“Yes, sar, I done knows now,” and with a grin he banged the door, mounted his box and drove me somewhere, and I alighted, paid my fare, and heard him depart, for I could not see him, or the house either, except with the eye of faith, but of course it was mine, and I groped my way through the gate and up to the front door, to which I tried to fit my night-key, in vain, and after fumbling awhile at the key hole, and trying a shutter to see if it was unfastened, I was hunting for the bell knob, when suddenly a window from above was opened; there was a clicking sound, and then the sharp ring of a pistol broke the midnight stillness. I was not hit, but a good deal scared, and yelled out:

“For Heaven’s sake, Cilly, what do you mean by firing away at a chap like this?”

“John Logan, is that you? We thought it was a burglar. What are you here for?” some one called from the window, while at the same moment the gas flashed up in the hall and showed me where I was.
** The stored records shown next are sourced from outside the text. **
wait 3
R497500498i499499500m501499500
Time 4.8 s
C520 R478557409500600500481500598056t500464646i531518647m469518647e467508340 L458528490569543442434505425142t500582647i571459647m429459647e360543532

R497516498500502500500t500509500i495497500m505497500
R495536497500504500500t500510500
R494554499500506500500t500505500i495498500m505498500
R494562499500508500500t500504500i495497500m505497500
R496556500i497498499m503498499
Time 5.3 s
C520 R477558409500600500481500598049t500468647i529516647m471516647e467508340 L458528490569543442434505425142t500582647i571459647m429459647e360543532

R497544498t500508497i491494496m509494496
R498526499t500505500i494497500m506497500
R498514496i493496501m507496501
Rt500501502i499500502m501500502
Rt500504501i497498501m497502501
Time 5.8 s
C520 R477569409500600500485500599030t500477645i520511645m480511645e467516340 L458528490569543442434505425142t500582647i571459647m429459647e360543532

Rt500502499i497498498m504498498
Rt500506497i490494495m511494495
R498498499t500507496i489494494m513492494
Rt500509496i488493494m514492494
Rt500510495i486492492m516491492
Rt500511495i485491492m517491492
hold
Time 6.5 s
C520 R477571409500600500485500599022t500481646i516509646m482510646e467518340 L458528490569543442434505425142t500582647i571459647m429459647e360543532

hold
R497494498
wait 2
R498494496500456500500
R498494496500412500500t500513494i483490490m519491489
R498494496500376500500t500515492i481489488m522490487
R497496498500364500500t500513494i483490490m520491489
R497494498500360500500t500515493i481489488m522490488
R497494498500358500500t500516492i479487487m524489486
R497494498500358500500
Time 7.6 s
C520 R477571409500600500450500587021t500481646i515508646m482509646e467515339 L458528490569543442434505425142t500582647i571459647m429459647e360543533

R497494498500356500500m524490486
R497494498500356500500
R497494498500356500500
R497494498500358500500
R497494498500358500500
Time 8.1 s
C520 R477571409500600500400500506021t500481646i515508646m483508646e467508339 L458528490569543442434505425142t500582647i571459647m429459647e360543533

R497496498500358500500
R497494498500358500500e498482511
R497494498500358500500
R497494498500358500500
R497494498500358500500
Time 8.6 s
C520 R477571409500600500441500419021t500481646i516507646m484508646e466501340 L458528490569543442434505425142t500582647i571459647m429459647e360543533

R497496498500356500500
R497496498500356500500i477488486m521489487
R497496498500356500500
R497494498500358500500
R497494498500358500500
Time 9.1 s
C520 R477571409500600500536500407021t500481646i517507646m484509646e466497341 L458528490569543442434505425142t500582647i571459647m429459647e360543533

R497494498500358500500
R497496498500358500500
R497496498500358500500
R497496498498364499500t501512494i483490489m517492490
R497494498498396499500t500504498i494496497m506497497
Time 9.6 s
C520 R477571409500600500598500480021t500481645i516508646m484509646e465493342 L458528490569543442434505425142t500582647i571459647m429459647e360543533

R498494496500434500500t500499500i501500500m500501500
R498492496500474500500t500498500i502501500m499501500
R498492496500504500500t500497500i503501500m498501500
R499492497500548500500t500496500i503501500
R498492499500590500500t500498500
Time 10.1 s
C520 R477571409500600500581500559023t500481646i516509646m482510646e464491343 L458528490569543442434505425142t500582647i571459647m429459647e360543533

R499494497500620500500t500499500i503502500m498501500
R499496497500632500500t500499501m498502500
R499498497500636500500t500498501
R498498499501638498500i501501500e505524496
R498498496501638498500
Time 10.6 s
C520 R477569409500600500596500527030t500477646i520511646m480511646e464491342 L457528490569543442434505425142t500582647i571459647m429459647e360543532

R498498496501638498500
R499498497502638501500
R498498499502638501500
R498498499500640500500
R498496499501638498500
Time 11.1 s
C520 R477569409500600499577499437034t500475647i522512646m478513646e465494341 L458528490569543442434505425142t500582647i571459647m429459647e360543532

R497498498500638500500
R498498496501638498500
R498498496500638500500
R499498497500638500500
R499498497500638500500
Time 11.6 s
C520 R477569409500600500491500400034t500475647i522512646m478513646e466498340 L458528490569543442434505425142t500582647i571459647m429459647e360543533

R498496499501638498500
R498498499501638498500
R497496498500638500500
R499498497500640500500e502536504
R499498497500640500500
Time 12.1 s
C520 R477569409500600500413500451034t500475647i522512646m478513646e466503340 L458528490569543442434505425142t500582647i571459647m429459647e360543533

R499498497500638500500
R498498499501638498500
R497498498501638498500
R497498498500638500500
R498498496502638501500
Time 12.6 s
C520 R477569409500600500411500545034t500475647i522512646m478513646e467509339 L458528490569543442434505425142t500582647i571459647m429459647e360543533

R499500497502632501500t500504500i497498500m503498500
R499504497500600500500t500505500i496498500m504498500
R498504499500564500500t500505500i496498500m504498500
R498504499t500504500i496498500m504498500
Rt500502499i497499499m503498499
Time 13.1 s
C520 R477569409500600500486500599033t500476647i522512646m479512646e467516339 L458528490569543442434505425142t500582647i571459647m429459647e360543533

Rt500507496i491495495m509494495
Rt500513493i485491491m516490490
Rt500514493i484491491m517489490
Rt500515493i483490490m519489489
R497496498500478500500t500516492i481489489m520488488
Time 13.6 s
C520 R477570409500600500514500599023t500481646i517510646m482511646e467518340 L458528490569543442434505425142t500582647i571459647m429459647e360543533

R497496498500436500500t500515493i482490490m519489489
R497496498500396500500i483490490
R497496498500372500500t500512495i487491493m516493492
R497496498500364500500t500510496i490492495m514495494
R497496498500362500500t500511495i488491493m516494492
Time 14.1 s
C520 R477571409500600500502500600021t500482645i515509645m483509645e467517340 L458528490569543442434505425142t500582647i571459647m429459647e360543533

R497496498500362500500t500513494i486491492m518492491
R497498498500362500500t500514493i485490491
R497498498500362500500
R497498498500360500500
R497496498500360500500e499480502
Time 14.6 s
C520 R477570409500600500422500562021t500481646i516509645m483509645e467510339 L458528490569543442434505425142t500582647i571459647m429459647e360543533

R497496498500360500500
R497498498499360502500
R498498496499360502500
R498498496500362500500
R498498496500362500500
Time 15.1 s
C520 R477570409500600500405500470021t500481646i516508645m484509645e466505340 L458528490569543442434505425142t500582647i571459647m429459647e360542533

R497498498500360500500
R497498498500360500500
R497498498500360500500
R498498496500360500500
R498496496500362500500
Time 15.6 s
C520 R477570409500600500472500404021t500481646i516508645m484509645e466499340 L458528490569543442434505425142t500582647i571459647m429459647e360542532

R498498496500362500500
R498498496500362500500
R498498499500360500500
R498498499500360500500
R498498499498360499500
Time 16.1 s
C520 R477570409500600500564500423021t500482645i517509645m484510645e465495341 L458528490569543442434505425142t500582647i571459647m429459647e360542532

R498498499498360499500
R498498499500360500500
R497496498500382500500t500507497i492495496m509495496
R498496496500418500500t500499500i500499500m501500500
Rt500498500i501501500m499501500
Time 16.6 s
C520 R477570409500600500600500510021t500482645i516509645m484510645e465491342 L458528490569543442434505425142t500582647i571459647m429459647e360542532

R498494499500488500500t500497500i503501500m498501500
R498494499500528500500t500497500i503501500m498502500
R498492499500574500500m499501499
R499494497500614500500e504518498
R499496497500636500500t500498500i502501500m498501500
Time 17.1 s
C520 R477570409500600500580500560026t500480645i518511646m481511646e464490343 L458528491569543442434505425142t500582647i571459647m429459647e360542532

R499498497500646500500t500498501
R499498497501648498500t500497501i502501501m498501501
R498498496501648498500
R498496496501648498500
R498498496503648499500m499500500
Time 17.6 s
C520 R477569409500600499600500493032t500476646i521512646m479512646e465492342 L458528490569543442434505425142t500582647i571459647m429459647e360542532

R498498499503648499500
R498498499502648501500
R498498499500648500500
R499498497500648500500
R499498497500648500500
Not at my house at all, but at the large boarding house at the upper end of the street, kept by a dashing grass widow. Hastily explaining my mistake, I said good night to Bob Sawyer, one of the boarders, whose loud laugh discomfited me somewhat as I felt my way into the street and started toward home.

This time I was sure I was right by the trees near the gate, but the front door was gone—moved, and not wishing to venture into unknown regions, I concluded to try the bath-room door, for our rooms were adjoining it, and I could easily speak to Cilly without alarming her. So I tried it, and after floundering over piles of rubbish, and tearing my trousers on broads full of nails, and plunging up to my knees in what seemed to be a muddy ditch, and which smelled awfully, I suddenly found myself plump in the cistern, with the water up to my chin; at the same time I heard a succession of feminine shrieks, conspicuous among which was Cilly’s voice, crying out:

“Oh, we shall all be murdered. It is a burglar. Throw something at him.”

And they did throw—first a soap dish, then the poker, then the broom, and lastly a pair of my old boots.

“Cilly, Cilly!” I screamed; “are you mad? It’s I, John, drowning in the cistern.”

Then such a Babel as ensued; such a scrambling down stairs, and opening of doors, and thrusting out of tallow candles into the darkness. But I was out of the cistern by this time, and, wet as a drowned rat, confronted Cilly in her night-gown and crimping-pins, and asked her “What the deuse was up?”

“Oh, John!” she sobbed; “everything is up; the drain,” (that explained the smell), “the floor, and the pump, and the walk, and I’ve had such a dreadful time, and mother’s down with the rheumatism, and Jane has sprained her ankle, and Mary has gone, and I have got such a cold, and the town is full of burglars, and I thought you were one, and I wish we hadn’t repaired, it’s all so nasty and awful.”